Wednesday, August 09, 2006

SOMETHING'S HAPPENING HERE, BUT YOU DON'T KNOW WHAT IT IS, DO YOU, SCOTTY RESTON? The central narrative of Rick Perlstein's Before the Storm: Barry Goldwater and the Unmaking of American Consensus seems unimportant once you've finished the book. That's what makes it so damned interesting.

Not that the story of the 1964 Presidential race isn't richly told: in fact, it is so crammed with details -- the pursing of Eisenhower's lips as the Goldwater team commandeers his farm for a commercial; the "single, white-gloved hand" Lady Bird Johnson used to silence hecklers on her Southern tour; the campaign-staff haggling that almost scuttled Reagan's last-minute TV address; Johnson's belly excitedly thumping his 47-by-47-and-a-half-inch podium in the home stretch -- that it could comprise a separate book. You can almost smell the sweat of the cramped jet cabins, feel the sudden panic of blindsided aides, and hear the tidal shifts in the roars and mutters of the big crowds.
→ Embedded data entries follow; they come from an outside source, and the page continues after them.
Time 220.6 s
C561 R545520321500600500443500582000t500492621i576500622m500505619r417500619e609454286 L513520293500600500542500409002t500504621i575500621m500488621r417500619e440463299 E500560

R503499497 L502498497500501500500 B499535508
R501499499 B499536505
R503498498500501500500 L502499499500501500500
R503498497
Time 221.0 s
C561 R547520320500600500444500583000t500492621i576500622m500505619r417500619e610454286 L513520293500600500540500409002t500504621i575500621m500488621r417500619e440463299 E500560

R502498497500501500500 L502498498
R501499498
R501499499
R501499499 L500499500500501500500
But that story doesn't really begin till about halfway through Before the Storm, and even when it's fully launched, the stuff on the margins overwhelms it. The real story is the epochal coalescence of the American Right that launched Goldwater's Presidential race (literally, in Perlstein's telling) and proved too fractious and polarizing to sustain it -- but not to sustain itself.
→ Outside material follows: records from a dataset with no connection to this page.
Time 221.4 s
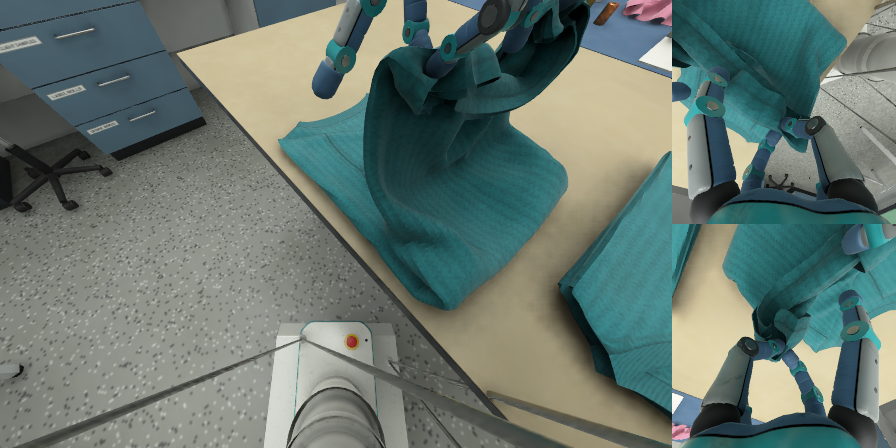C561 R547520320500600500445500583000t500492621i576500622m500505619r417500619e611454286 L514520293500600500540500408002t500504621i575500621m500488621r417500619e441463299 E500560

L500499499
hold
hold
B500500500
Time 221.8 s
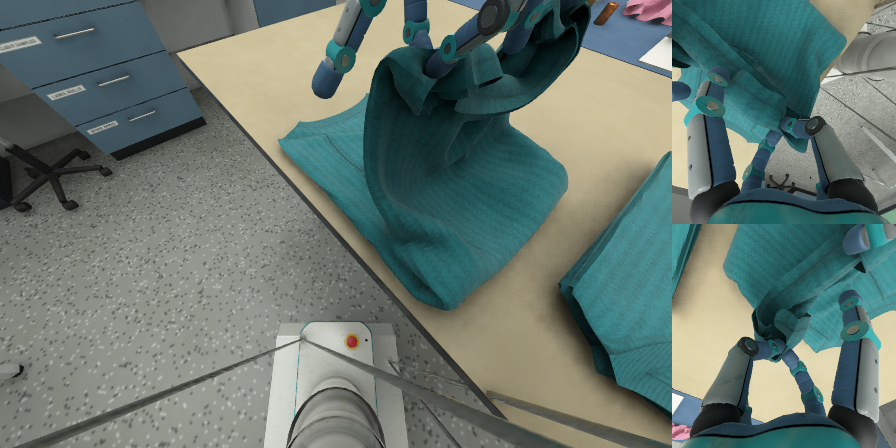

Perlstein carefully lays the groundwork, starting with Clarence Manion, who channeled his rage at the Commies in Washington into a direct-mail and independent broadcast machine that prefigured the juggernauts that rule our political landscape today, and touching on every conservative coeval from the respectable (Bill Buckley) to the crackpot (Robert Welch) as they were drawn into a common orbit. Goldwater was their lodestar for a while, but his pull turned out to be insufficient -- especially as, in Perlstein's telling, Goldwater was as likely to exert push as pull. It was their exile, their absolute dismissal by the custodians of American "consensus," their sense of being right when everything was wrong, that really brought them together -- and conservative moneymen, sensing a chance in hell to roll back the forces of organized labor and creeping socialism, exponentiated their force. They swept up, sometimes chaotically, hundreds of small, like-minded groups -- Young Republican chapters, Citizens' Committees, anti-Communist and anti-Civil Rights ad-hocs -- to create a force that was strong enough to turn the country. But first they had to learn the badly-needed lessons of national defeat. And what seemed to the political world an end became a beginning.
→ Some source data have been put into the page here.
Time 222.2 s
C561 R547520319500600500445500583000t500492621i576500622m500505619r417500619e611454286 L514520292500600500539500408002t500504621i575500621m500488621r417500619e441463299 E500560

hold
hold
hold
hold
This broad summary neglects the internecine struggles among that force that Perlstein notes meticulously; they give authority to the book, and difficulty to the reader. (At one point Goldwater asks, "Who the hell is So-and-So?" and I didn't know either, though he had been introduced to me at length.) There are betrayals, noses put out of joint, and grudges -- all on the Goldwater side; Johnson bullied everyone on his side into his own form of consensus. But the path was forged and followed.

Perlstein is apparently a liberal himself -- indeed, he explained in the Boston Review, in a painstaking, discursive style similar to that of Before the Storm, how Democrats might take the lessons of his learning -- but plays sufficiently fairly with the conservative warriors that the Brothers Judd and Bill Buckley, among other rightists, have praised the book.

This is probably good historian's hygiene, but Perlstein clearly admires the early conservatives' nerve, cunning, and persistence, and scoffs openly at the know-it-all liberals who misread them (he even describes Steve Allen as a "particularly smug liberal"). Scotty Reston, Arthur Schlesinger, Richard Hofstadter -- they were as clueless as Steverino, believing that their universe was too settled to be shaken. Perlstein is more naturally sympathetic to committed outsiders who are told they can't, but do.

He's not the only one. The book was recommended to me by some Lamont backers, whose man has scored a victory in Connecticut tonight. Maybe they think they're onto something similar. Are their Netroots the equivalent of Manion's Robotype machine? More to the point, perhaps: are there liberal versions of the New Deal-hating business moguls that sluiced Barry's way, and can the Iraq fuckup (or any of the current Administration's other fuckups) enrage and animate crowds the way the Civil Rights movement enraged and animated the future custodians of our current consensus? It may be that the "storm" prefigured by the Goldwater campaign only blows one way, and Perlstein will have to settle for providing interest rather than instruction.